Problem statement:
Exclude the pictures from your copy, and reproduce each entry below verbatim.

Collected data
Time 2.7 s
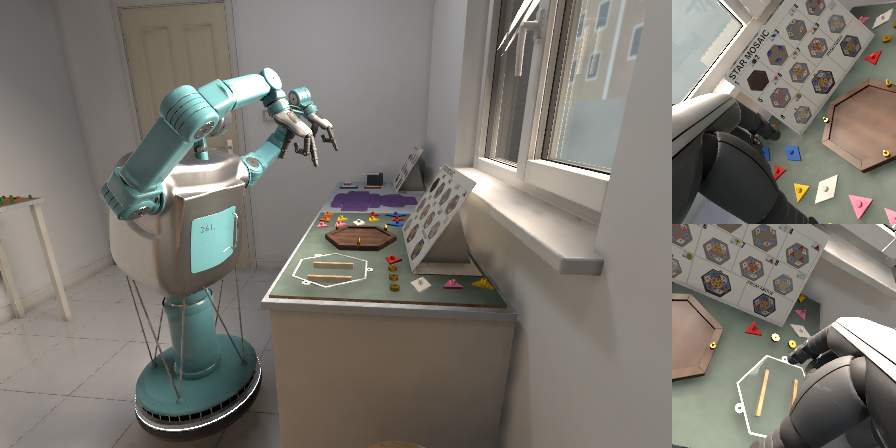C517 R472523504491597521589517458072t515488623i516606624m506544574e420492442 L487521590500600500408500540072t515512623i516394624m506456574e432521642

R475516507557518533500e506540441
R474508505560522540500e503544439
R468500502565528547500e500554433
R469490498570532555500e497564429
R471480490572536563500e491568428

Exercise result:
Time 2.7 s
C517 R472523504491597521589517458072t515488623i516606624m506544574e420492442 L487521590500600500408500540072t515512623i516394624m506456574e432521642

R475516507557518533500e506540441
R474508505560522540500e503544439
R468500502565528547500e500554433
R469490498570532555500e497564429
R471480490572536563500e491568428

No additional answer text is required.